In January 2026, CloudSEK became the first Indian-origin cybersecurity company to receive funding from a US state-backed venture fund, securing $10 million as part of its Series B2 round. The total funding raised by CloudSEK now stands at $29 million, with the company valued at close to $200 million.

In early 2026, Rahul finally set foot in the United States — this time as the founder of CloudSEK. No questions about his salary. No scrutiny of his degree. Just a state government handing him capital and saying: come build here.

What This Means for India’s Cybersecurity Ecosystem

The significance of this moment reaches far beyond Rahul’s personal arc. “Becoming the first Indian-origin cybersecurity company to receive backing from a US state fund is a milestone for CloudSEK, as well as for the entire Indian cybersecurity ecosystem,” said Rahul at the announcement.

For years, the global cybersecurity investment landscape has been dominated by companies out of Israel and the United States. India’s cyber talent has been recognised, but rarely funded at that level from Western institutional sources. CloudSEK’s raise signals a shift.

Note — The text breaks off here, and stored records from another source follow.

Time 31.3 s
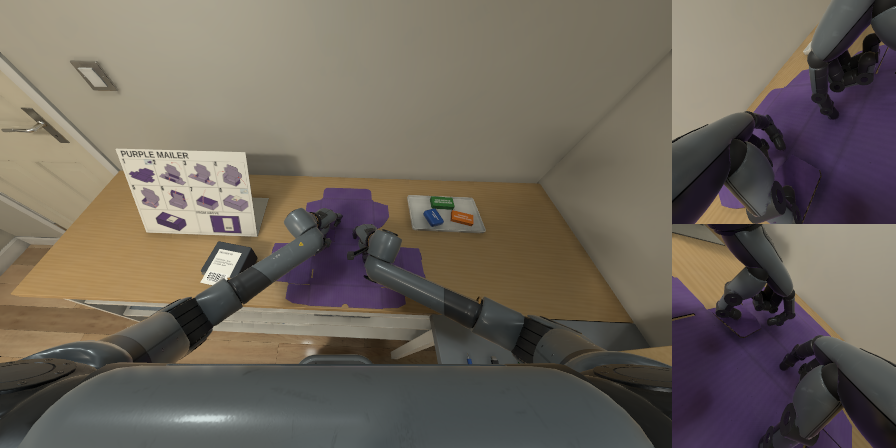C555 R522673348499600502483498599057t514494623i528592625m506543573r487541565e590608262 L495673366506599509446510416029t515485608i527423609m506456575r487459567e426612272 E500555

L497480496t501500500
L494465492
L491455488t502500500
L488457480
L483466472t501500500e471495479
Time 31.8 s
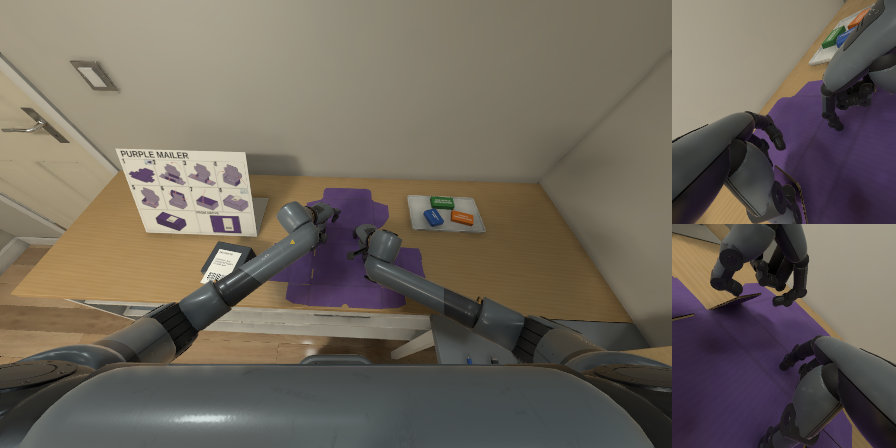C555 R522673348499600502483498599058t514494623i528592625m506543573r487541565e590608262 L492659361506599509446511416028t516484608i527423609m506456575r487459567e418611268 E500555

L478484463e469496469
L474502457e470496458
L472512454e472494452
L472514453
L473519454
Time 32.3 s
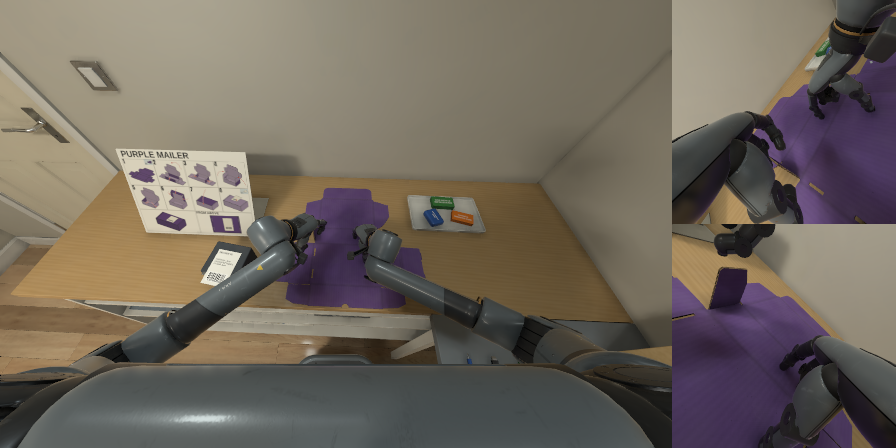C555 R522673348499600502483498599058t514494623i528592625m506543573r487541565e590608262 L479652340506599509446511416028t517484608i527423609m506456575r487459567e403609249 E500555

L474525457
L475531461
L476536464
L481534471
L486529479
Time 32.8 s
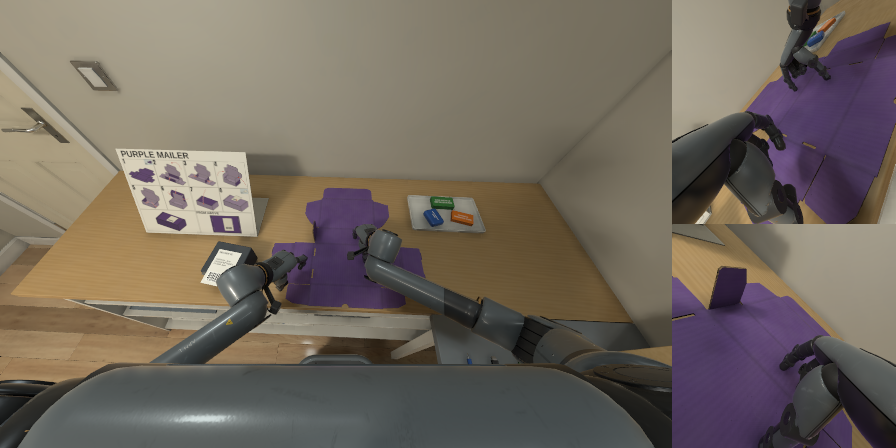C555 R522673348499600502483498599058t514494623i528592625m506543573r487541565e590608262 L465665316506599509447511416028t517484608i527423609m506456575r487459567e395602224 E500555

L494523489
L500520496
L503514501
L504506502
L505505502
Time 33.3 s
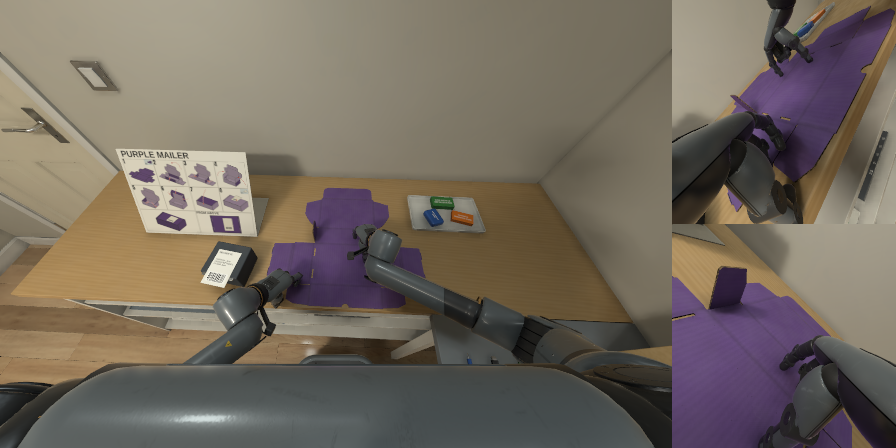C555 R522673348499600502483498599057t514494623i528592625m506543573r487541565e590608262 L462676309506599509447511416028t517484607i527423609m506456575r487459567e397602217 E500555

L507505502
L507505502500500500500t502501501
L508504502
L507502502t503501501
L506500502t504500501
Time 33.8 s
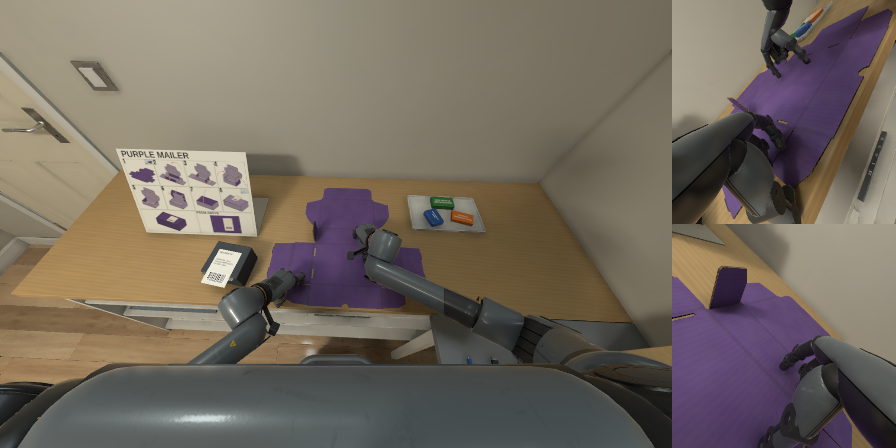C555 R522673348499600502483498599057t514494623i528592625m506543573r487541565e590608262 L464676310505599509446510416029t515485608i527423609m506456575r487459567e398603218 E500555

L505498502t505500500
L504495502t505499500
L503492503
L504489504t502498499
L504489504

CloudSEK plans to establish its US regional headquarters in Connecticut, recruit high-quality cybersecurity and AI talent from the region, build partnerships with local academic and research institutions, and drive region-specific cybersecurity research and innovation. The company currently serves 20 clients in the US and aims to reach 200 within the next twelve months.

The boy who couldn’t get a visa to attend a conference is now building American jobs, partnering with American universities, and anchoring an American state’s cybersecurity ambitions.

The Lesson No Classroom Could Teach

Rahul Sasi’s story is often framed as an underdog narrative, but it is more precise than that. It is a story about what happens when someone refuses to accept the world’s initial verdict on their worth.

ADHD told him he couldn’t focus. He focused on the one thing that mattered. A visa officer told him he wasn’t qualified. He spent a decade qualifying in 27 other countries. A system built around degrees told him he needed one. He became the first hire at Citrix India without one.

His father’s steady rise from KSRTC conductor to district transport officer after two decades of service shaped his philosophy: progress doesn’t always come early. Persistence matters.

Sometimes the door closes not because you are unworthy, but because the room isn’t ready for you yet. Rahul Sasi didn’t wait for the room to be ready. He went and built a bigger one.

And then, eventually, they came to him.